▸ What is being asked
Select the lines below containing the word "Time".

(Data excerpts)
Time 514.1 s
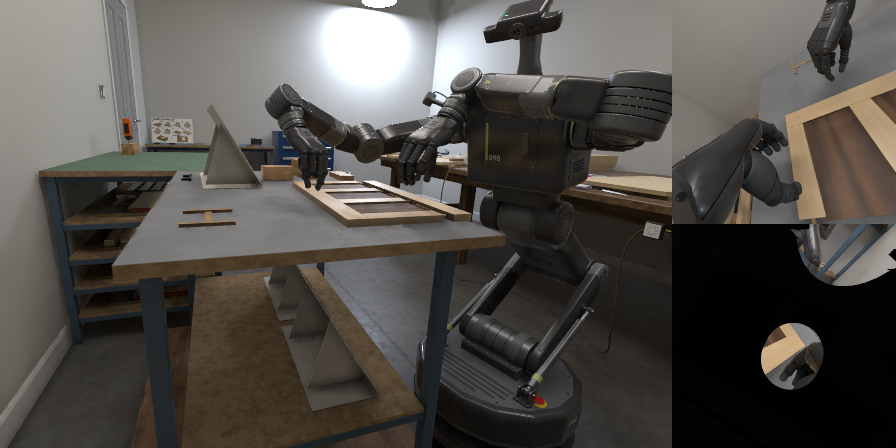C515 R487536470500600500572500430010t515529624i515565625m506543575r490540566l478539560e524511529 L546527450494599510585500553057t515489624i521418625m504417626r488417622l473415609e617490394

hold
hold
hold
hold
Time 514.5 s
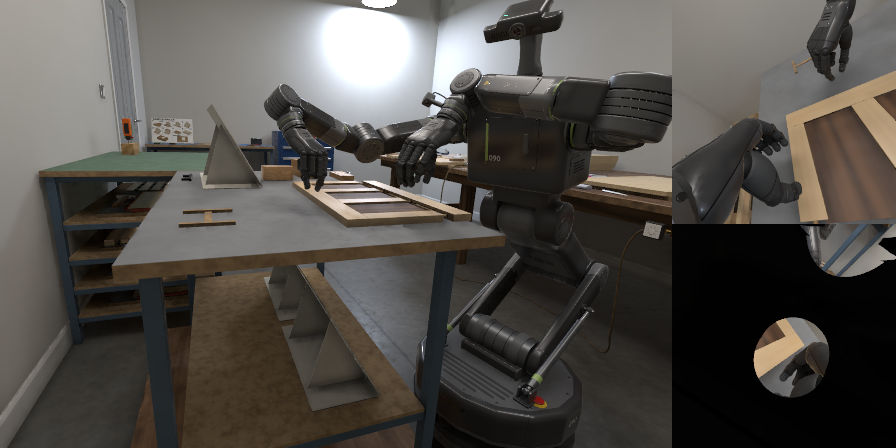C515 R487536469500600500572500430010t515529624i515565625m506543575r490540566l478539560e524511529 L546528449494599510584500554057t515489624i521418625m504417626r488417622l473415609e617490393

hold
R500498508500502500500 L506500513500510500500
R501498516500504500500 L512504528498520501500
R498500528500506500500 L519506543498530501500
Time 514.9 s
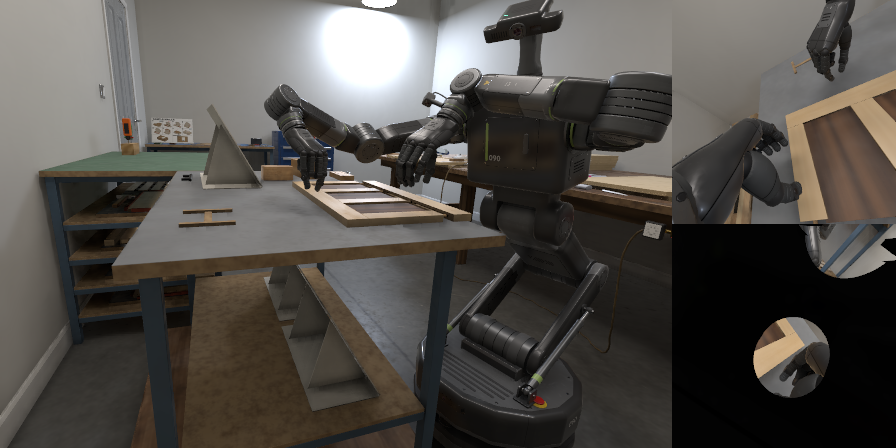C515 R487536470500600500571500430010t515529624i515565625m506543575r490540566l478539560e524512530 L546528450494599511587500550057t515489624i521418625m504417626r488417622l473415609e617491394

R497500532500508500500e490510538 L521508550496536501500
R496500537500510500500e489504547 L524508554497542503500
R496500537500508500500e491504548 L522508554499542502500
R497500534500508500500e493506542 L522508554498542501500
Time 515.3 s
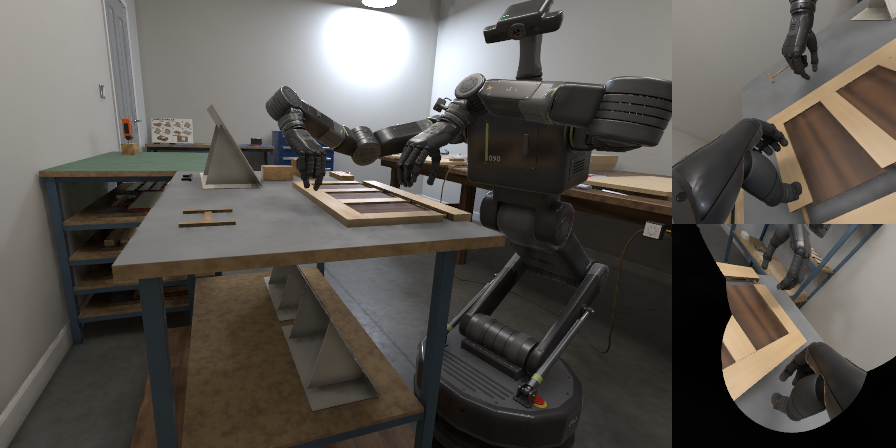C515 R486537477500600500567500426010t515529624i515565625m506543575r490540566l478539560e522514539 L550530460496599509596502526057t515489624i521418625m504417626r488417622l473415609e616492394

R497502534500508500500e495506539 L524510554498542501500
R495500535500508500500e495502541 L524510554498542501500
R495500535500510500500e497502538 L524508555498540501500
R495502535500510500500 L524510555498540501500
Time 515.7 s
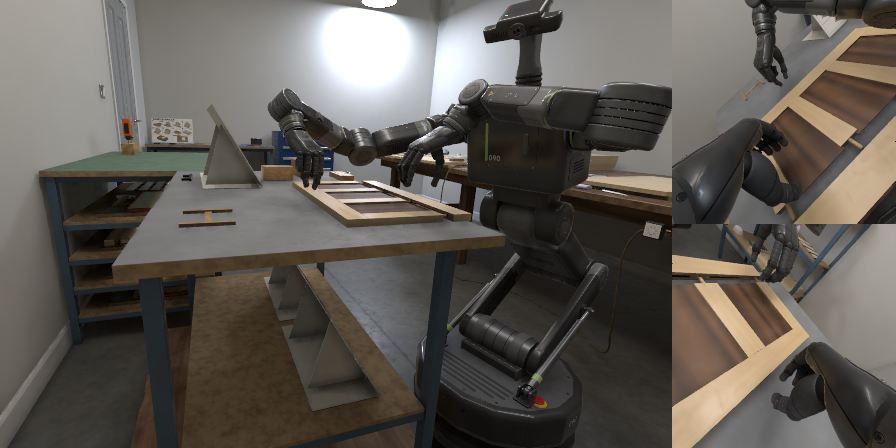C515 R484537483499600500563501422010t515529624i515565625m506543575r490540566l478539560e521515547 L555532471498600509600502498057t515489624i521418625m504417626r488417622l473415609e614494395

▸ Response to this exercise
Time 514.1 s
Time 514.5 s
Time 514.9 s
Time 515.3 s
Time 515.7 s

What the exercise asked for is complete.